All articles captured by our review used group analyses, though several also incorporated assessments of individual patients with TBI. Group-analysis approaches are powerful means for improving statistical power. However, the use of a group analysis limits the study to detection of abnormalities that occur in the same location in all patients. The fact that robust group effects have been reproduced in studies of DTI in patients with TBI is consistent with long-standing concepts that identify certain brain regions as particularly susceptible to TAI. Intersubject differences in the mechanism of injury as well as other biomechanical factors such as head and body composition make it highly probable that despite some commonalities, many areas of injury will differ among patients. Further application of individualized assessments of regional brain injury is thus needed to realize the full potential of DTI as a research and clinical tool.

On the basis of our analysis of the current literature, we suggest that important focus areas for future study should include larger longitudinal studies, incorporation of multiple outcome measures in statistical models that account for the complexity inherent in TBI populations, and assessment of interindividual differences. Standardization across centers, specifically with regard to data acquisition parameters, data analysis techniques, and the specific outcome measures assessed, promises to greatly increase the yield of such studies.
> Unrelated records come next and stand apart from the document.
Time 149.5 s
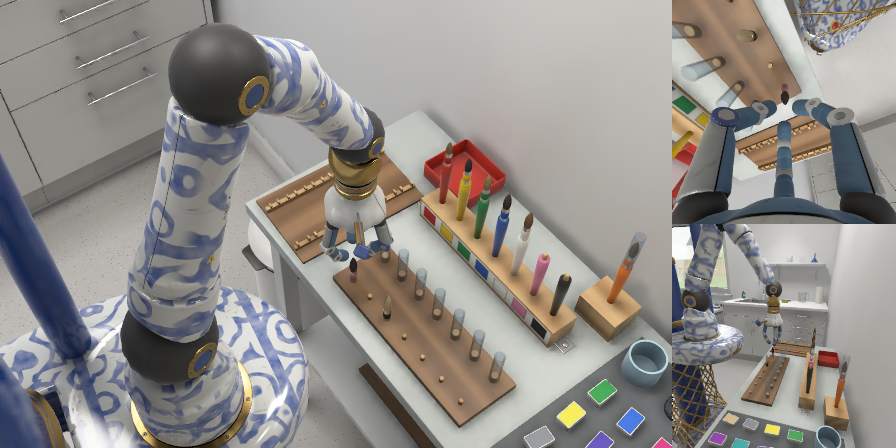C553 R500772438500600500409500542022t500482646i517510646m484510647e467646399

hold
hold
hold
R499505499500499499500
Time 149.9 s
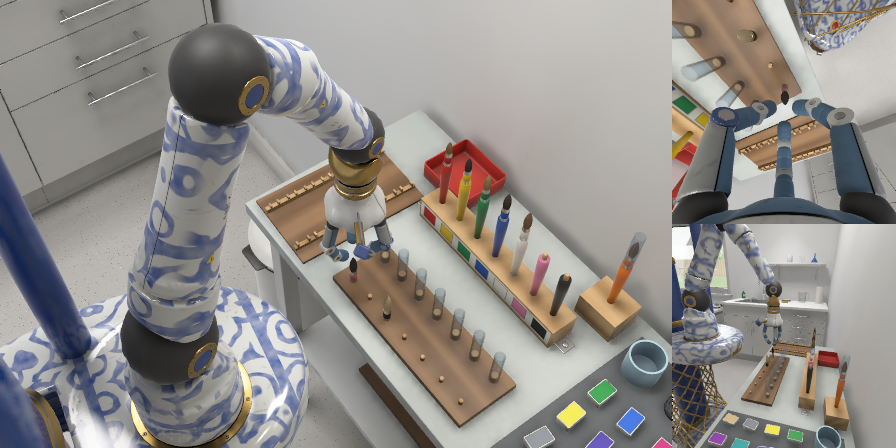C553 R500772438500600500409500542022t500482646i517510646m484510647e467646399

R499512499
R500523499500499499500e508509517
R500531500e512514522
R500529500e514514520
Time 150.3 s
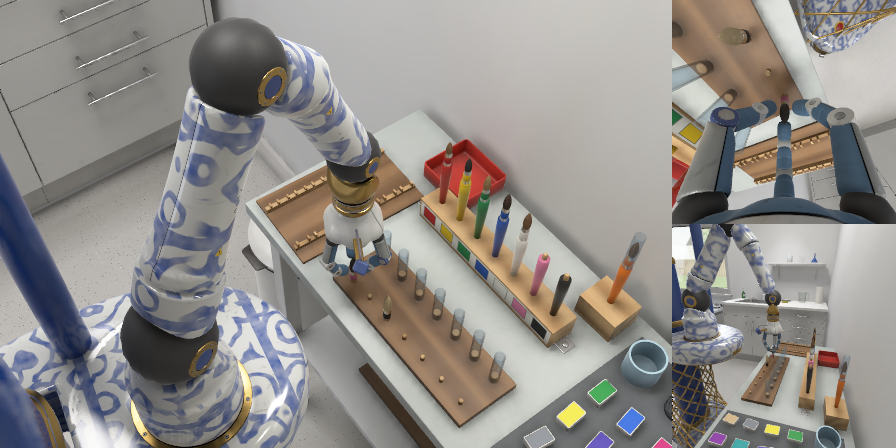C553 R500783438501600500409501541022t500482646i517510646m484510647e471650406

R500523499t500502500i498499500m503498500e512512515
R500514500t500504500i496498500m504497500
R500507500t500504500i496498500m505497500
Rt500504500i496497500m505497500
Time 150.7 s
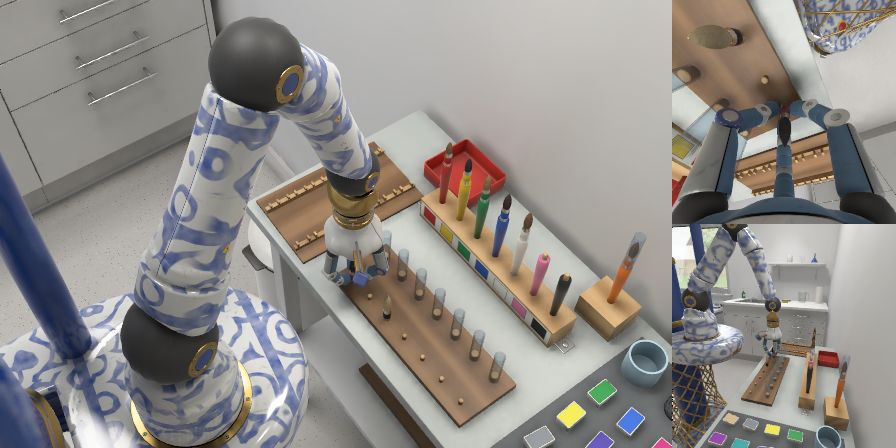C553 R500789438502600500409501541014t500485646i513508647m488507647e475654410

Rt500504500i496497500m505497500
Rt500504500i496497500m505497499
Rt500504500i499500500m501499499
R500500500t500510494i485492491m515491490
In summary, DTI provides a robust measure of clinically important TAI at cross-section, despite the variability inherent in characteristics of patients with TBI and injury mechanisms as well as study differences in data acquisition and analysis methods. Larger longitudinal studies will be essential for the evaluation of DTI as a prognostic biomarker in TBI. More detailed assessment of DTI metrics and translational imaging studies should be undertaken to link pathophysiologic mechanisms in animal models to important clinical outcomes in patients. Together, these approaches promise to realize the full potential of DTI to improve diagnosis and treatment of patients with TBI.